REPUBLIKA.CO.ID, SINGAPURA -- Serangan siber besar terhadap data kesehatan Singapura menyebabkan kebocoran data pribadi sekitar 1,5 juta orang, termasuk Perdana Menteri Lee Hsien Loong.
Pemerintah menyebut insiden itu sebagai kebocoran data pribadi terparah yang pernah dialami Singapura. Kebocoran terjadi saat pemerintah menempatkan keamanan siber sebagai prioritas utama bagi kawasan Asia Tenggara.

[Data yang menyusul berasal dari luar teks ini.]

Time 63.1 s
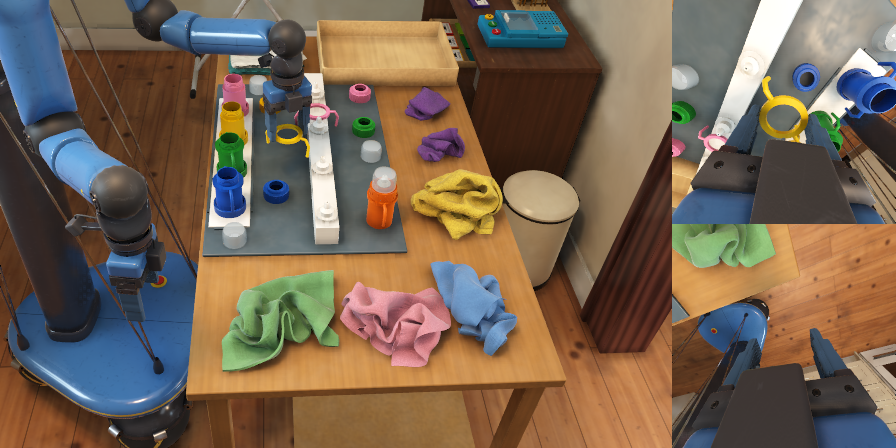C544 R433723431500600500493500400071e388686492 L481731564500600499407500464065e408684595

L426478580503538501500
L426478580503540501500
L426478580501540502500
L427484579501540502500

Pada tahun ini, Singapura mengepalai Perhimpungan Bangsa Asia Tenggara (ASEAN), yang beranggotakan 10 negara. "Penyelidikan Badan Keamanan Siber Singapura (CSA) bersama Sistem Penerangan Kesehatan Terpadu (IHiS) menunjukkan itu adalah serangan siber sangat terencana. Itu tidak dilakukan oleh peretas kacangan atau geng kriminal," kata pernyataan resmi pemerintah, Jumat (20/7).
Sekitar 1,5 juta data dari pasien yang mengunjungi klinik antara Mei 2015 sampai 4 Juli tahun ini telah disalin secara ilegal. "Para pelaku secara khusus berulang kali berusaha mencuri data dan informasi obat-obatan yang digunakan Perdana Menteri Lee Hsien Loong," kata mereka.
Kementerian Komunikasi dalam pernyataan terpisah mengatakan sebuah komite penyelidikan akan dibentuk dan kebijakan akan segera diputuskan untuk memperkuat sistem pemerintahan dalam menghadapi serangan siber. Kedua kementerian tidak merinci siapa yang diduga menjadi dalang serangan.
PM Lee, dalam sebuah postingan Facebook usai terjadinya serangan, mengaku tidak tahu informasi apa yang tengah dicari pelaku serangan siber. "Data medis saya bukan merupakan suatu yang bisa saya ceritakan begitu saja pada orang lain, tapi tidak ada yang berbahaya di dalamnya," kata dia.